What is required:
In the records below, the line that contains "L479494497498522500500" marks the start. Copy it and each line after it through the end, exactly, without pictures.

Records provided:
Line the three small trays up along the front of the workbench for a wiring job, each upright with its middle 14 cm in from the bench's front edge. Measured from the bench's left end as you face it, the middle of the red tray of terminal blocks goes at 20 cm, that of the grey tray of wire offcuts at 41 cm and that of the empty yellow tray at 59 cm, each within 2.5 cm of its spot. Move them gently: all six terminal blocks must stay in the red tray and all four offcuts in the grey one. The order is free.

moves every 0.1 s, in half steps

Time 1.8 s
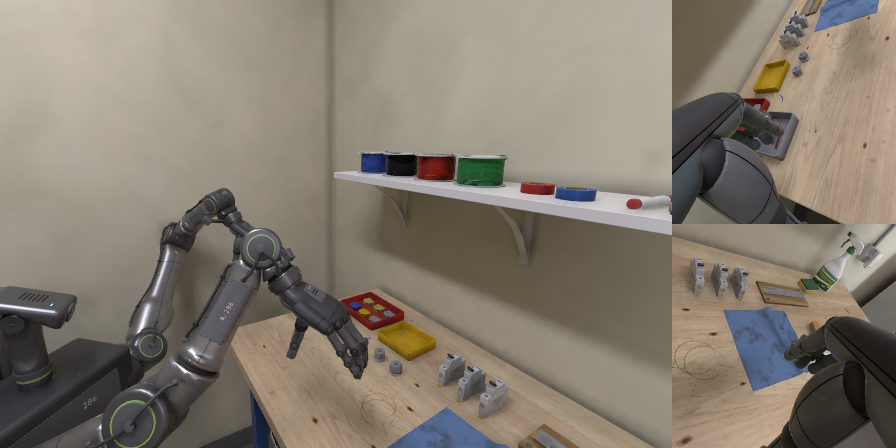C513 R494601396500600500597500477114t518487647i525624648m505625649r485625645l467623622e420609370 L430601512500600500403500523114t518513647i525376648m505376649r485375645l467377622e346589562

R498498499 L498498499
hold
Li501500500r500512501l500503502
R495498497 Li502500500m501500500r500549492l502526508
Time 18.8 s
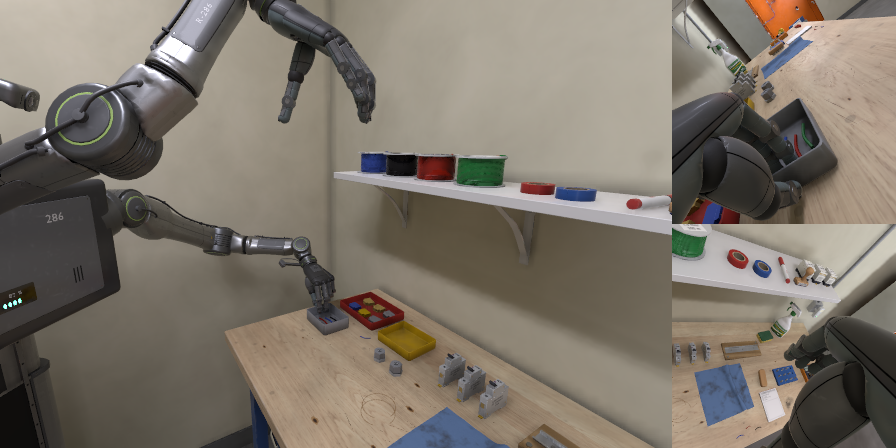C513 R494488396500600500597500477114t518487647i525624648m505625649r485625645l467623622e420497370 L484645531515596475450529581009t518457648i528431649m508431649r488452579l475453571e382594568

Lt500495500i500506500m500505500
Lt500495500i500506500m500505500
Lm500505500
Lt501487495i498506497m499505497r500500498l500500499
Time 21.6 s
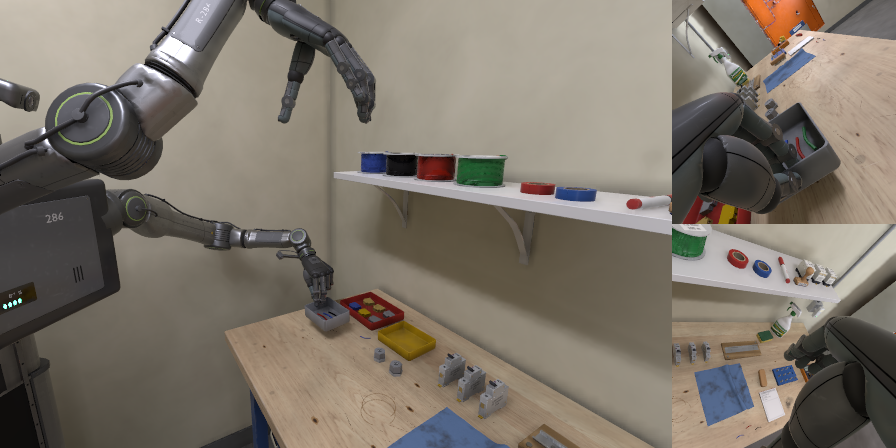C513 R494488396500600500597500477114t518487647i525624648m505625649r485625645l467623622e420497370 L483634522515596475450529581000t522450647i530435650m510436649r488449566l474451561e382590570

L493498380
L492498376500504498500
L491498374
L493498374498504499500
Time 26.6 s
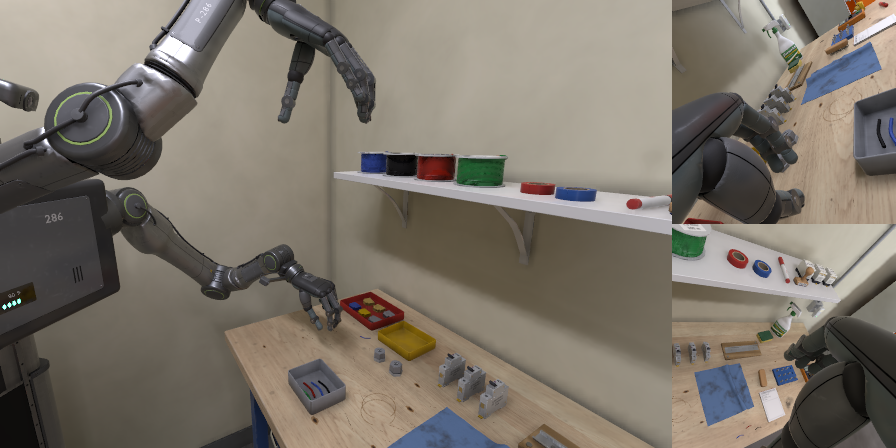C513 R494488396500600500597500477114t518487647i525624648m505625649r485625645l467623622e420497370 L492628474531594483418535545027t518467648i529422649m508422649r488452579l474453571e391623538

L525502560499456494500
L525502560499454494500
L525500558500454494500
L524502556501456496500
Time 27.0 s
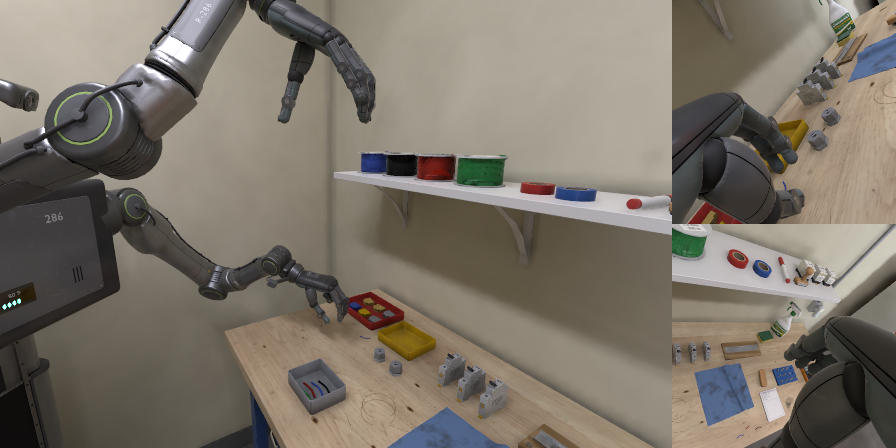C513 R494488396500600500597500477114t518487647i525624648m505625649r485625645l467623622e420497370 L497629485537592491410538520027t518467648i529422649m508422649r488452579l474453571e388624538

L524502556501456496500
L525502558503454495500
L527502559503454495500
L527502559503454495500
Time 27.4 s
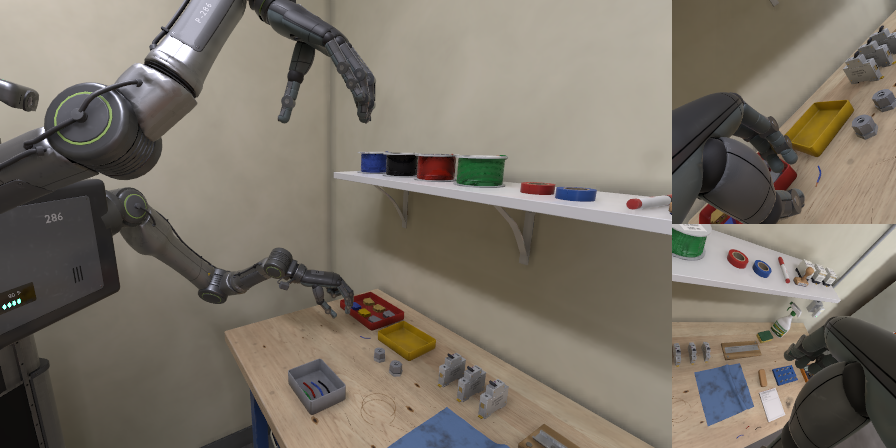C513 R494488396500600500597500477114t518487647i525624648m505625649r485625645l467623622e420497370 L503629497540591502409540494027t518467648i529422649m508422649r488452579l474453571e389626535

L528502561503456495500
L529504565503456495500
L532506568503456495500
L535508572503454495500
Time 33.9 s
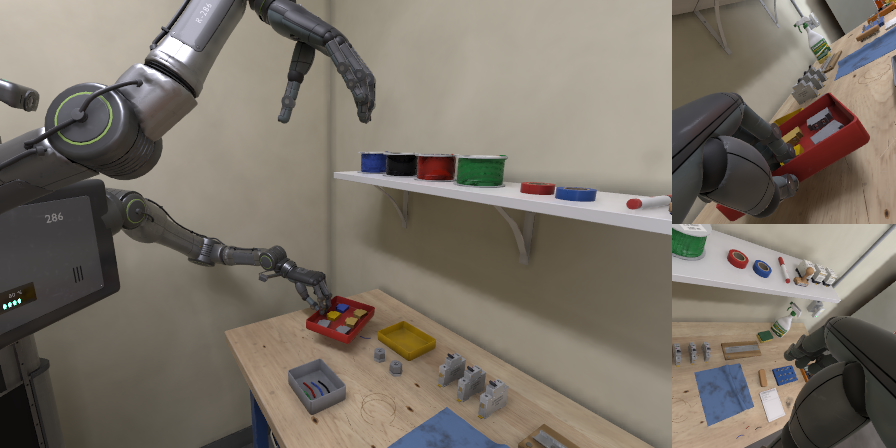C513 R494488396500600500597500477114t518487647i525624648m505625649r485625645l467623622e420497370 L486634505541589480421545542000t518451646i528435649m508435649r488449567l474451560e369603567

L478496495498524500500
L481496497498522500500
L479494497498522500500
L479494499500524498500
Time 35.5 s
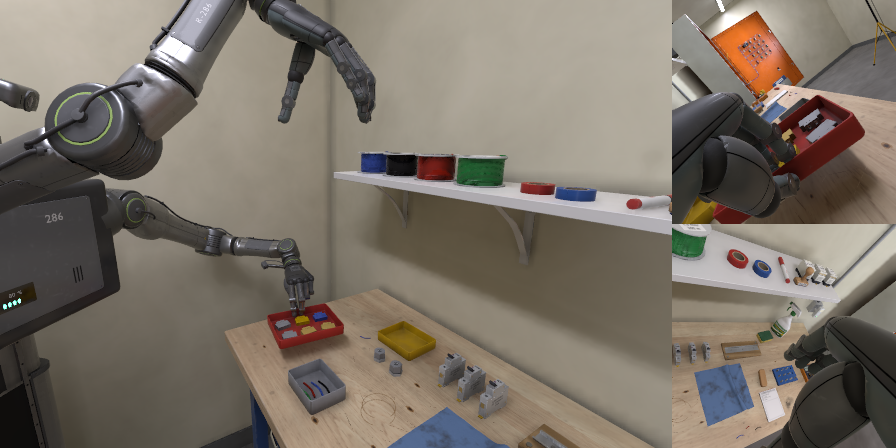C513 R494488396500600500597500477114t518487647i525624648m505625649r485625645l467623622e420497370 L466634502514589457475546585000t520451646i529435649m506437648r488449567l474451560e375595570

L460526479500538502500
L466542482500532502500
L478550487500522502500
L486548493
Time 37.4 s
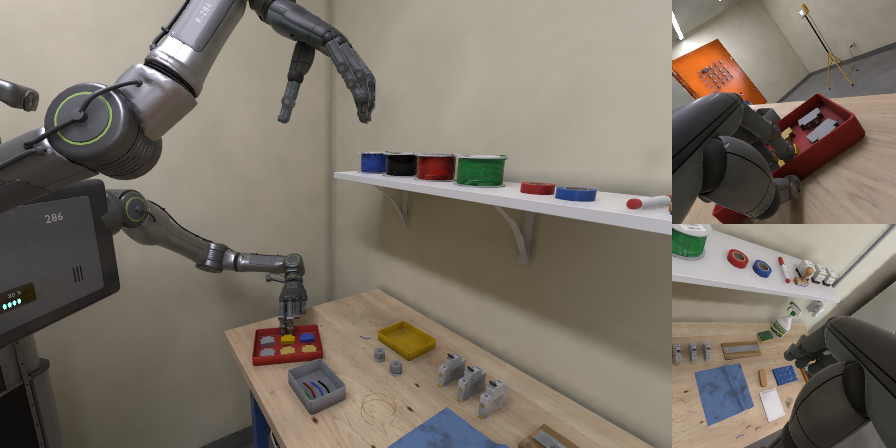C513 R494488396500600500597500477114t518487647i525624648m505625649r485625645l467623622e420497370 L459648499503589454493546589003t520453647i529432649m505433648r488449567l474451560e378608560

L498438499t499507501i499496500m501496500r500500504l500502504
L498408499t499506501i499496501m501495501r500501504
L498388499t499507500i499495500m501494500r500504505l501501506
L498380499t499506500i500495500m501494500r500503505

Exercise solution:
L479494497498522500500
L479494499500524498500
Time 35.5 s
C513 R494488396500600500597500477114t518487647i525624648m505625649r485625645l467623622e420497370 L466634502514589457475546585000t520451646i529435649m506437648r488449567l474451560e375595570

L460526479500538502500
L466542482500532502500
L478550487500522502500
L486548493
Time 37.4 s
C513 R494488396500600500597500477114t518487647i525624648m505625649r485625645l467623622e420497370 L459648499503589454493546589003t520453647i529432649m505433648r488449567l474451560e378608560

L498438499t499507501i499496500m501496500r500500504l500502504
L498408499t499506501i499496501m501495501r500501504
L498388499t499507500i499495500m501494500r500504505l501501506
L498380499t499506500i500495500m501494500r500503505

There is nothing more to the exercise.